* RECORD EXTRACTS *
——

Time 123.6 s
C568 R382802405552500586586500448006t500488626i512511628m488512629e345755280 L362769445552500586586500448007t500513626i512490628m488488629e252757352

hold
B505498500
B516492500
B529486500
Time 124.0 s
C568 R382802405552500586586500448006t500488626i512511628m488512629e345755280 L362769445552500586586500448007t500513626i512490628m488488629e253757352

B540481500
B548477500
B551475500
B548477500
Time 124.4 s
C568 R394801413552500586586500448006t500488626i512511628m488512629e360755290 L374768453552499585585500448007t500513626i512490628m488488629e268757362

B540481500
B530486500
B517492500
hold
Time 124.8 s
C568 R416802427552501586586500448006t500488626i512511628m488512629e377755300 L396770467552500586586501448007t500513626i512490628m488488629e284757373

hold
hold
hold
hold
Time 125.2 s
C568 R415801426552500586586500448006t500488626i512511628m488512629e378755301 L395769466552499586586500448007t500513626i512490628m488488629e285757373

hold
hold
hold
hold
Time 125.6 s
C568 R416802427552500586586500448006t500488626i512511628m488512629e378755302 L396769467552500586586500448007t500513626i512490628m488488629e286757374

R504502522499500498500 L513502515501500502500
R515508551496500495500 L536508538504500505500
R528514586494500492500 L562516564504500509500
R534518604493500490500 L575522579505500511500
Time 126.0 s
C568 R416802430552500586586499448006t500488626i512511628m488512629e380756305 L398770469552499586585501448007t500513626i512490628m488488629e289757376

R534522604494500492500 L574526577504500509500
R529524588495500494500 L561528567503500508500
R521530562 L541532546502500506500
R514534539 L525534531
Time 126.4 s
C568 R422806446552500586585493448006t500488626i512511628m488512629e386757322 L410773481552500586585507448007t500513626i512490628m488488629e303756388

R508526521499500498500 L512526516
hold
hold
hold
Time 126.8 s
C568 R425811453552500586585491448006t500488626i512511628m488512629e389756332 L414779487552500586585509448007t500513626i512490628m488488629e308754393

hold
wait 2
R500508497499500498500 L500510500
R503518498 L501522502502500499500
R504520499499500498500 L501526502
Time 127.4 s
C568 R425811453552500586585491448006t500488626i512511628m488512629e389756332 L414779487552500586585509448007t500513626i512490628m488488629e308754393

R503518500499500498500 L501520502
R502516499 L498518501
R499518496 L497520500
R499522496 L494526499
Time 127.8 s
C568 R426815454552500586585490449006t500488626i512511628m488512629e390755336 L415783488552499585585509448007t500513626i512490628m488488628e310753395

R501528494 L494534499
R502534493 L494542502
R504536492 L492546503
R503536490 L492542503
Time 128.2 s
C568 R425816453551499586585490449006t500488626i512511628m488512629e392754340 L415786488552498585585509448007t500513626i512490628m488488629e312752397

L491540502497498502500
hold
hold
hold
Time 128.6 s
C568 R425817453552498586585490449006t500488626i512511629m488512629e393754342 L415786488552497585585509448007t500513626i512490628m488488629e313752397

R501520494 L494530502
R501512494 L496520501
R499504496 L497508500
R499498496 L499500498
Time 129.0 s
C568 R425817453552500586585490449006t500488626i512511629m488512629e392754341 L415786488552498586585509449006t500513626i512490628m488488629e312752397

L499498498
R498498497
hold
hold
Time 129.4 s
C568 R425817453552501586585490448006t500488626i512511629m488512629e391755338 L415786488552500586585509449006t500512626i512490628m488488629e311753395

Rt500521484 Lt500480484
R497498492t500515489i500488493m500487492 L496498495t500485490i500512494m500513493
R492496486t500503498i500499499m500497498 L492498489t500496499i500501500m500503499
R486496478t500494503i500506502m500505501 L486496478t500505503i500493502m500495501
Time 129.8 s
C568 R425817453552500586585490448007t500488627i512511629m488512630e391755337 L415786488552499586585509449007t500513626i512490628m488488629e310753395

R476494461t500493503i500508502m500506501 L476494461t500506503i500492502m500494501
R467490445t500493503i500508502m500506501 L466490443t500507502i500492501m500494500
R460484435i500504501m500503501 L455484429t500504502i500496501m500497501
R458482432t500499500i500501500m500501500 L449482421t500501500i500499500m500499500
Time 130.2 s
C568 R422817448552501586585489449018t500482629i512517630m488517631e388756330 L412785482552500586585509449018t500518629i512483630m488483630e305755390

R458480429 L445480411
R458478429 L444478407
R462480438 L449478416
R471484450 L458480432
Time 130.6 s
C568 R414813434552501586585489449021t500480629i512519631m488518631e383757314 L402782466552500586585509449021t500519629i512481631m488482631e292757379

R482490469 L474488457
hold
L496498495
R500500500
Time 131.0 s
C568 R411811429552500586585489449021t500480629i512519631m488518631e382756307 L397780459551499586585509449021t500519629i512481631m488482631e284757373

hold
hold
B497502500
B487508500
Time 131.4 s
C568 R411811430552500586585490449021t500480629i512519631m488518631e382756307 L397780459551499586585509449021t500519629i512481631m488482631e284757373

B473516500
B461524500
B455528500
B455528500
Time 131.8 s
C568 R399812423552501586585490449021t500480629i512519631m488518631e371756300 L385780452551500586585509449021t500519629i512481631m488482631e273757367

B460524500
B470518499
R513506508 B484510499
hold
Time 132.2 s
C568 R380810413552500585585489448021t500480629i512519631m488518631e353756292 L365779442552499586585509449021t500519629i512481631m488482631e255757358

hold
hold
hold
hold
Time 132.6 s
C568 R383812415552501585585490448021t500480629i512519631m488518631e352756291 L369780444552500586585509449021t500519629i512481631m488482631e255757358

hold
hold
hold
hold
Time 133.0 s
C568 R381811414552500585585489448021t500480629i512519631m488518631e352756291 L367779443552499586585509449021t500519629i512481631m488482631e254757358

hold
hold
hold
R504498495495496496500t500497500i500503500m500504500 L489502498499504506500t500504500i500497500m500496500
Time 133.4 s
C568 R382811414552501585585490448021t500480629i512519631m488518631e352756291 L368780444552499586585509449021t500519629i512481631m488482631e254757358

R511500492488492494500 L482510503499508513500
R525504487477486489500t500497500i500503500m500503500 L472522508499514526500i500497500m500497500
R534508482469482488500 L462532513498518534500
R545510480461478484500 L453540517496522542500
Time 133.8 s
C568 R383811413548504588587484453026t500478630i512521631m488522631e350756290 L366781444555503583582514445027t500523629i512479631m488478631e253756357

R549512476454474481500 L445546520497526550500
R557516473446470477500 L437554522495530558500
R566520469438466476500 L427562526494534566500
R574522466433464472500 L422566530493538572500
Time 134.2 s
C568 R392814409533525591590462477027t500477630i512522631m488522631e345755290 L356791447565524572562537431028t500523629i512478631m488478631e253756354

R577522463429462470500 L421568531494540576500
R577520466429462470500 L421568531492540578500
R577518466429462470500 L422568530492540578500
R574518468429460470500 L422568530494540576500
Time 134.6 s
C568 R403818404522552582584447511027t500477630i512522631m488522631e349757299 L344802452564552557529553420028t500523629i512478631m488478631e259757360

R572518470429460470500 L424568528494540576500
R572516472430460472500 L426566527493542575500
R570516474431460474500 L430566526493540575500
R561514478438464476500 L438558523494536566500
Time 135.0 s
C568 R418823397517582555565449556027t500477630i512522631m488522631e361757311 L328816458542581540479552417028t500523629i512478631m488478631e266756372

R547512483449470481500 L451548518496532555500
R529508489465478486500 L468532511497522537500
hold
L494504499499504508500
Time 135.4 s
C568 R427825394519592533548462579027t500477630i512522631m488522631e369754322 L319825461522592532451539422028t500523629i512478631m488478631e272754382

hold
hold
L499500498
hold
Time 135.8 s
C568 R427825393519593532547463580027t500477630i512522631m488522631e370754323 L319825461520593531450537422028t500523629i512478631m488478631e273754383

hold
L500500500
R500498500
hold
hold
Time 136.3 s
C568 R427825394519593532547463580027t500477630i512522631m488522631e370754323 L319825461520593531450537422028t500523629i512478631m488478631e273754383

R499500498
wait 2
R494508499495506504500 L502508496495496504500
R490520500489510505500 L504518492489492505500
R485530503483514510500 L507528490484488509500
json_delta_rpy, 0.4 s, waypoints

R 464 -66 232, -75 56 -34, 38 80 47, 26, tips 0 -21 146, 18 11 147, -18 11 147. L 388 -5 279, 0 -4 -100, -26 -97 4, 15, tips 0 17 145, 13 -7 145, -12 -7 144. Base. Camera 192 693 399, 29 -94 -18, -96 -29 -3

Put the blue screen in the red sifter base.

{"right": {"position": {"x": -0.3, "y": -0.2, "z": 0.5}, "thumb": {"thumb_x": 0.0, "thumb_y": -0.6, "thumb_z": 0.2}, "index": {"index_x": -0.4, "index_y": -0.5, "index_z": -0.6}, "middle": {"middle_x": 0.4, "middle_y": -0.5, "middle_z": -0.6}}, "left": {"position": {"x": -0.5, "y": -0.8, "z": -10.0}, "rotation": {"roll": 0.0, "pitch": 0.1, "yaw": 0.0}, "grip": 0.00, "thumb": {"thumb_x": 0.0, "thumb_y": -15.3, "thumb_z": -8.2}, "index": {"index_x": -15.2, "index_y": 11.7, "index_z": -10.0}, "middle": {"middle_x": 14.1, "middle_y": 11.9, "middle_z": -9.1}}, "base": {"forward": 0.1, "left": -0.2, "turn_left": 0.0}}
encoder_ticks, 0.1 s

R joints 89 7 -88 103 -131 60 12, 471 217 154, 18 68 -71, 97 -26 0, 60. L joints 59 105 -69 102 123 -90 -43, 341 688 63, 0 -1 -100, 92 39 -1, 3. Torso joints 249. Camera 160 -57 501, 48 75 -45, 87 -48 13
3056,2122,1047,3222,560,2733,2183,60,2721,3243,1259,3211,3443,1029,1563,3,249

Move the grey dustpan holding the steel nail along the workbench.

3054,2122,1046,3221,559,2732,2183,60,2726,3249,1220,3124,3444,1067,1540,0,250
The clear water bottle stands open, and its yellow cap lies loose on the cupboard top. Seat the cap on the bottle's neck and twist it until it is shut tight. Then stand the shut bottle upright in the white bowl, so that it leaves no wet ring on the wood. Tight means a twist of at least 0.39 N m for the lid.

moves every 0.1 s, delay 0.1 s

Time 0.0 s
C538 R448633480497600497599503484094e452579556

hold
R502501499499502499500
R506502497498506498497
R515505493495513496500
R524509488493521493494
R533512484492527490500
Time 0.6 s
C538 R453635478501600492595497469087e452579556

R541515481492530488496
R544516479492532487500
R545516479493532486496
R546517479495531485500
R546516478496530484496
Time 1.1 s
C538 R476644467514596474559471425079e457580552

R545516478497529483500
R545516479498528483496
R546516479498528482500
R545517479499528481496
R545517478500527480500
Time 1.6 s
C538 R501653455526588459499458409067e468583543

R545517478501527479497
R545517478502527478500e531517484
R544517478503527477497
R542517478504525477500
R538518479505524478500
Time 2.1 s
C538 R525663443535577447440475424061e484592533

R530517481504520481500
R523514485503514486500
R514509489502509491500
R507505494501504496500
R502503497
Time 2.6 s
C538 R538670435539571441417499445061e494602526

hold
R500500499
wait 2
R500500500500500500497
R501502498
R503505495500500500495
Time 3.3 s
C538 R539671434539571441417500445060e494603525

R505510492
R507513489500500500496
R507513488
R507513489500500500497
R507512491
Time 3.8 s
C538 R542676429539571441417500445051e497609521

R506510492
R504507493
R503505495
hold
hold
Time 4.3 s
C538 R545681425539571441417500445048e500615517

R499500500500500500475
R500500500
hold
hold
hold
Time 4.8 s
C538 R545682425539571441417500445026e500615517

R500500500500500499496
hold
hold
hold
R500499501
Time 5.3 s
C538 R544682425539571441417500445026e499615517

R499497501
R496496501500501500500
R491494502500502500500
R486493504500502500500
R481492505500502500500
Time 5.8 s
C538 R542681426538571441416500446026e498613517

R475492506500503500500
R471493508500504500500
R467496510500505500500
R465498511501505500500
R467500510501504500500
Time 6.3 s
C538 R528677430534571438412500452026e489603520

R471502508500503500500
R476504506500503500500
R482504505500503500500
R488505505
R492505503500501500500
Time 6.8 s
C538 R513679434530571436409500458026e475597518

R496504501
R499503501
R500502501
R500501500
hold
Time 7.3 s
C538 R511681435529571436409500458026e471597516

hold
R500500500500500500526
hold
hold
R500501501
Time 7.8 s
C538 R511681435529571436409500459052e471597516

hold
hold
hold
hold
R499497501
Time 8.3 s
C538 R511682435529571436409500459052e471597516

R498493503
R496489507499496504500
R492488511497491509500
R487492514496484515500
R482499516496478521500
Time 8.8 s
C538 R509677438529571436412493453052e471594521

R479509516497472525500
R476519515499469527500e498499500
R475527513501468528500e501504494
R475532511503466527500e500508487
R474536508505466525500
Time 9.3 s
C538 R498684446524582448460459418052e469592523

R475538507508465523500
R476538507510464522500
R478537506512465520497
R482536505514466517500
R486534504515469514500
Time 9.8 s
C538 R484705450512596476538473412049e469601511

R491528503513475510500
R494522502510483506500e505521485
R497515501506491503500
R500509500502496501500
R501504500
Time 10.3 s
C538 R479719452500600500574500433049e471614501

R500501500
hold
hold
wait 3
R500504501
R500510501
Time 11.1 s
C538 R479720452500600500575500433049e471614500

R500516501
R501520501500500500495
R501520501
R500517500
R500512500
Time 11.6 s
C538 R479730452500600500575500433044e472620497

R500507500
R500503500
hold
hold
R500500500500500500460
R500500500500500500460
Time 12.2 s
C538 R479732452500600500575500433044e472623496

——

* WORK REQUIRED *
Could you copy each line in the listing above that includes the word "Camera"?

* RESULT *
R 464 -66 232, -75 56 -34, 38 80 47, 26, tips 0 -21 146, 18 11 147, -18 11 147. L 388 -5 279, 0 -4 -100, -26 -97 4, 15, tips 0 17 145, 13 -7 145, -12 -7 144. Base. Camera 192 693 399, 29 -94 -18, -96 -29 -3
R joints 89 7 -88 103 -131 60 12, 471 217 154, 18 68 -71, 97 -26 0, 60. L joints 59 105 -69 102 123 -90 -43, 341 688 63, 0 -1 -100, 92 39 -1, 3. Torso joints 249. Camera 160 -57 501, 48 75 -45, 87 -48 13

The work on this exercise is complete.